Must have small boobs. Well, that rules out the one from Warpaint, right?
The funny thing is that Warpaint are classically beautiful, but it’s obvious that their music is “about what they like” because they’re so very good at it. The secret of successful marketing is to be incredibly passionate about your product – you have to believe in it 100% or people think it just can’t be much good. Why do you think dating advice always tells you to say nice things to yourself in the mirror? If you believe you’re worthless, strangers will assume that you’re probably right; if you believe in yourself, people think you’re onto something.
The first time I met a certain senior marketing manager, he was telling me about the company’s latest in-development product, and his enthusiasm was contagious. He was practically hopping up and down on his chair, grinning from ear to ear, and it was impossible for me not to be excited about what he was making. It shifted almost five million units in the week of release. A year later, he was flogging something else, and though he talked it up the best he could, his eyes no longer blazed when he talked about it, and I reacted with indifference. Mediocre product, mediocre reviews, mediocre sales. To put it another way, glancing at the top 10 highest grossing movies of all time, I haven’t seen the Avengers one but my friends liked it. That leaves nine films of which three are absolutely bloody awful. The other six range between fairly good to astonishingly good, and only the Transformers one lacks distinctive artistic vision. Can you imagine if Lord Of The Rings was “aimed at the media”? Toy Story 3 was moving and thought-provoking. The Harry Potter films only got good when the director stopped listening to other people and just concentrated on making a film that worked. I haven’t heard half of the 11 albums that have sold over 40 million copies, but on that list are Pink Floyd’s virtually perfect Dark Side Of The Moon, the unforgettable Saturday Night Fever soundtrack, and I ain’t gonna pretend either Bad or Thriller are bad albums.

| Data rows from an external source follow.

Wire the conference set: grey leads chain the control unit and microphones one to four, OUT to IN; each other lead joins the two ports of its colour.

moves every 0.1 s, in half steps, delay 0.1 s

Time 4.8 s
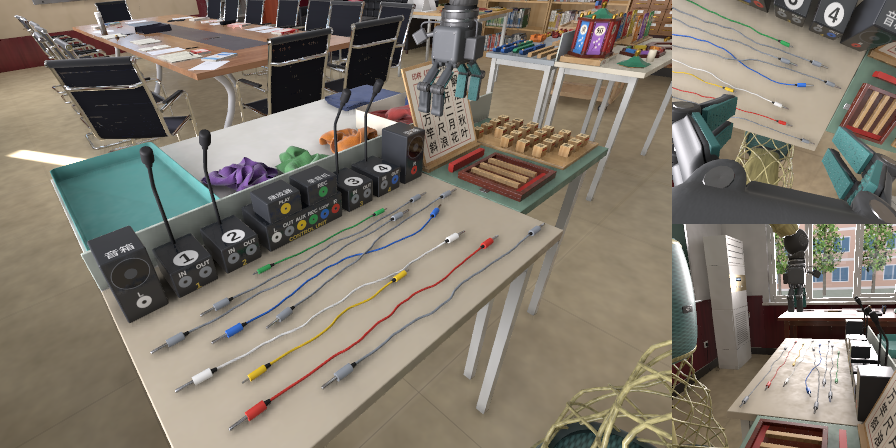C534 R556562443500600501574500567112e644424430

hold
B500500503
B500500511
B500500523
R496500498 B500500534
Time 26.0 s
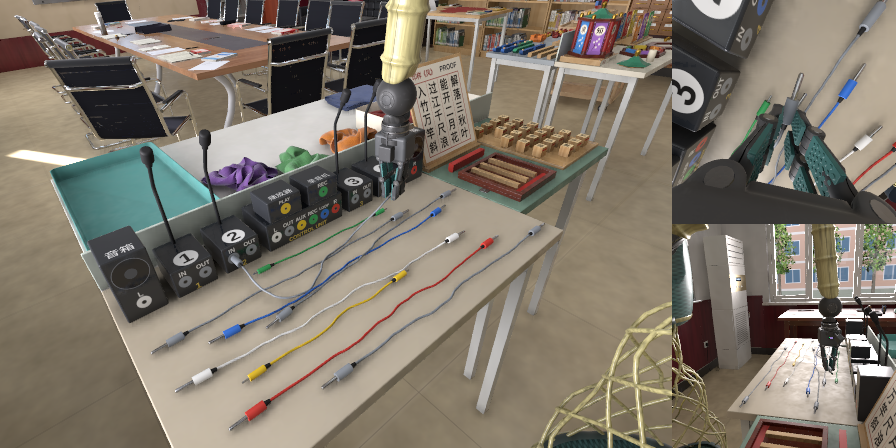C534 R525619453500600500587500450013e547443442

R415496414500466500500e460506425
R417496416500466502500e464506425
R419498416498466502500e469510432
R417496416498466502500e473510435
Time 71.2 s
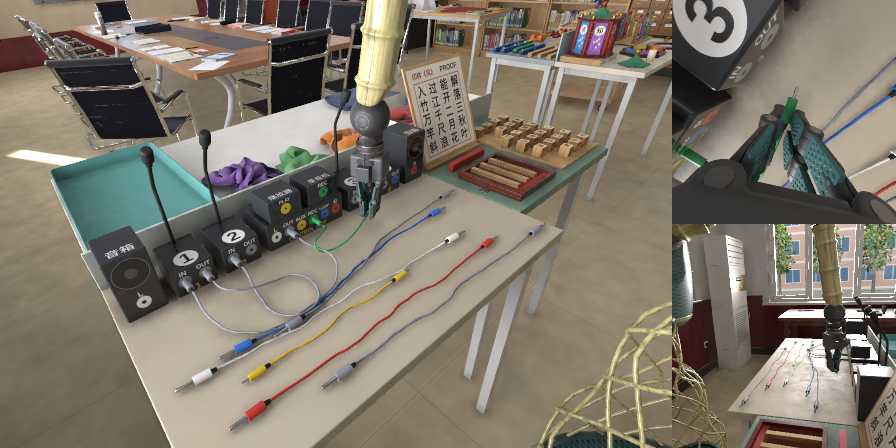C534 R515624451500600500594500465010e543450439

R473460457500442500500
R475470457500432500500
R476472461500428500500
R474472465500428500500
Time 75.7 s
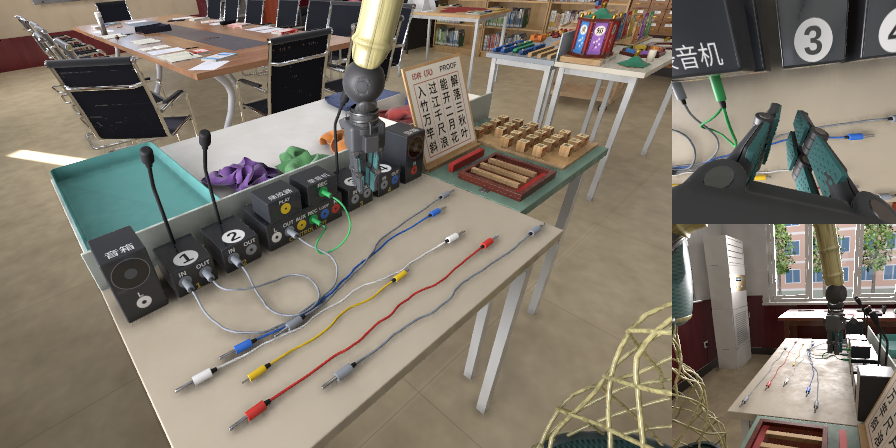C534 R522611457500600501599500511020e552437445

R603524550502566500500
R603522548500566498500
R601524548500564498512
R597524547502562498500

Of course there’s a lot of crap in the charts and if you make something as bland as The Backstreet Boys you too have a shot at selling 28 million albums, but to really be in with a chance at hitting the top, you need substance as well as style. Who’s the bigger movie star out of Angelina Jolie or Megan Fox? Who earns more: Johnny Depp or Orlando Bloom? Who had the career out of Kate Winslet or Liz Hurley? Crimes against art don’t always pay, though the media still insists on the straight and narrow.
That’s all you need to be “beautiful” these days – skinny and polished. You don’t even need to be pretty. I made an attempt at it once in the run-up to my wedding: I went swimming, went jogging, hardly ate for months on end, had my nails done, had my hair done, slapped on a fake tan … It takes hours of your time. Your image is your hobby – you don’t really have time to think about anything else. I dread to think about how vain and boring I became, let alone irritable from lack of food. It’s why I instinctively avoid women who are too well groomed, because I assume they don’t have anything to talk about – and they usually turn out to be depressingly dull and shallow. When you put your focus on what you do rather than how you look, you hold people’s attention for so much longer.
I’m not naive: music is a business, and even the least commercial art has to be packaged to sell if the artist wants to be able to afford the next record. Diamanda Galas cultivates her image as surely as Madonna, but she makes music that is completely about what she likes.